The epicenter of American surf culture had clearly shifted from San
Onofre to Malibu.
Tubesteak Tutors Kemp Aaberg, May 21, 1956
"A goofy foot struggles to learn to surf at Malibu by attempting to
ride the entire wave from outside to inside in an awkward, backslide
stink bug squat," wrote surf historian Craig Stecyk of a notable day
in Malibu history. "Watching this painful exercise is more than
Tubesteak can tolerate, so he invites the earnest lad into his own
private barb wire fenced beach domain and offers a few words of
advice, 'Look kid, when you ride a wave that's a perfect right slide,
I think your life would be a lot easier if you turned and faced the
wave.' Enough said, the youngster immediately made the switch.
Following this reorientation, Kemp Aaberg becomes one of the
consummate point stylists and is forever after welcomed to join the
other elite inside the fence."
Gidget, the Girl Midget, June 27, 1956
June 27, 1956 was a day destined to change Malibu history forever.
This day, a girl who wanted to surf made her way into the Malibu
domain where she was acknowledged almost immediately.
"Probably it was the Gidget movies, books and magazines," suggested
Young, "that did as much as anything to bring surfing to the masses.
Malibu had become a prestige area, and many sons and daughters of the
wealthy people who lived along the coast became involved in surfing...
and the 'surfers' who went with it. At the time these included Dewey
Weber, Mickey Munoz, Kemp Aaberg, Bob Cooper, Mike Doyle, Jim Fisher,
Micky Dora, Johnny Fain, Tom Morey, Robert Patterson and 'Tubesteak.'"
"I remember the first time Gidget came down the stairs at Malibu,"
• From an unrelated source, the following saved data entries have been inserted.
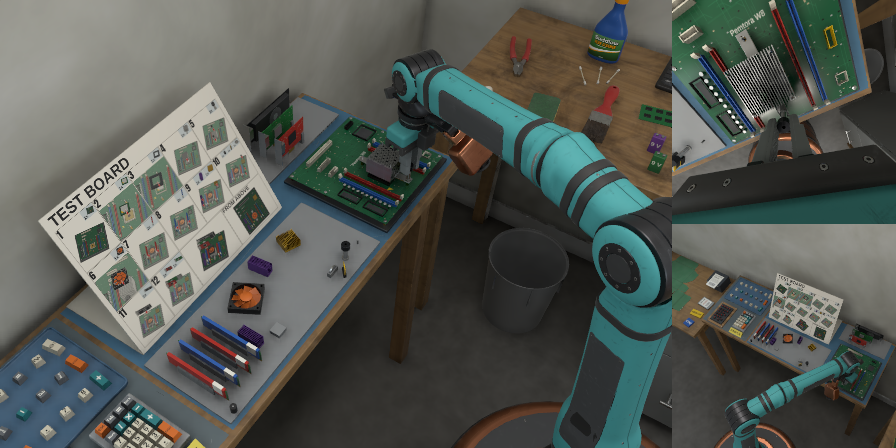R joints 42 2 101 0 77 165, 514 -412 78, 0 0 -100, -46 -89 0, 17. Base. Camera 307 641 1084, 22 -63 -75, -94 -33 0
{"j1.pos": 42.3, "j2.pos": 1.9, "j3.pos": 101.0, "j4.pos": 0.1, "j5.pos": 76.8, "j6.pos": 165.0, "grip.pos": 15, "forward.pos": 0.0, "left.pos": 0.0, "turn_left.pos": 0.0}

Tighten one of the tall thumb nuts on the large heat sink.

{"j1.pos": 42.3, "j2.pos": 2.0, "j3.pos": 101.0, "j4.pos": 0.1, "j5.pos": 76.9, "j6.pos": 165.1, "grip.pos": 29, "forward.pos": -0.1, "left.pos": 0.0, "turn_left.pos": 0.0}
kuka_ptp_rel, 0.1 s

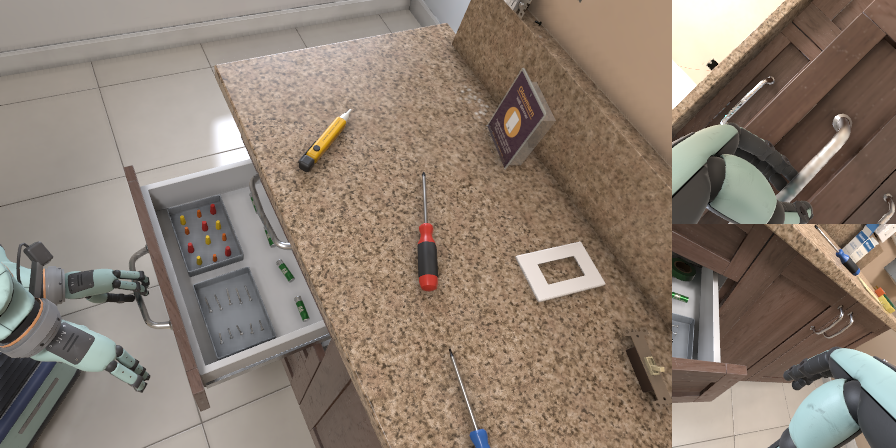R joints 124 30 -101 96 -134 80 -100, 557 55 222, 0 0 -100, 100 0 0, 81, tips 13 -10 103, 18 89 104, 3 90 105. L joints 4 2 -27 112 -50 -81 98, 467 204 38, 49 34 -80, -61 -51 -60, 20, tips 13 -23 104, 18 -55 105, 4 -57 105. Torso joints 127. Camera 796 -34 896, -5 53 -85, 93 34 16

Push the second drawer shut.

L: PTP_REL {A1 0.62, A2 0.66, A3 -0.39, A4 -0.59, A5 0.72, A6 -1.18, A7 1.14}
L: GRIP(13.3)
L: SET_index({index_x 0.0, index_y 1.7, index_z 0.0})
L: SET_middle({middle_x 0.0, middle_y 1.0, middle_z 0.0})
wrote Mike Doyle. "She was only about five feet tall, weighed less
than a hundred pounds, and was carrying a borrowed surfboard that was
so big, one end of it was dragging in the sand. She really caught our
eye because there weren't a lot of girl surfers then. Tubesteak said,
'Gee, here comes a girl.'
"Somebody else said, 'God, she looks like a midget to me.'
"'Yeah, a girl midget - a gidget.'
"Somebody else started giving her a hard time, saying 'Whatta ya think
you're doing? Don't you know girls can't surf?'
"Gidget (whose real name was Kathy Kohner) stopped halfway down the
stairs, practically in tears. Tubesteak, who had a soft heart and
needed a girlfriend, went over and said, 'Hey, it's okay if you surf.
Come on down.'"
So, Tubesteak was the guy who first named Gidget. "According to
Tubesteak himself," wrote Young, "about the last week in June 1956 he,
Mickey Munoz and Micky Dora were standing on the incline above Malibu,
checking out the waves, when a young surfer in a baby-blue ski parka
pulled a new Velzy/Jacobs board from the rear of a Buick convertible
and headed off down the path.
"'Hey,' shouted Dora, hassling the new arrival. 'Go back to the
valley, you kook!' shouted Munoz. The stranger got such a shock he
stumbled and the board tumbled to the rocks below. Tubesteak told the
others to shut up and went to help and discovered the new arrival was
a girl. A very short girl!
"'For Chrissake,' mumbled Tubesteak, 'it's a midget, a girl midget, a
goddamn gidget!'
"The girl was not amused. 'I'm not a gidget,' she yelled. 'My name is
Kathryn -- and you can keep your filthy hands of me, you creep.'
"Tubesteak laughed. 'Hey Gidget, see you around.'"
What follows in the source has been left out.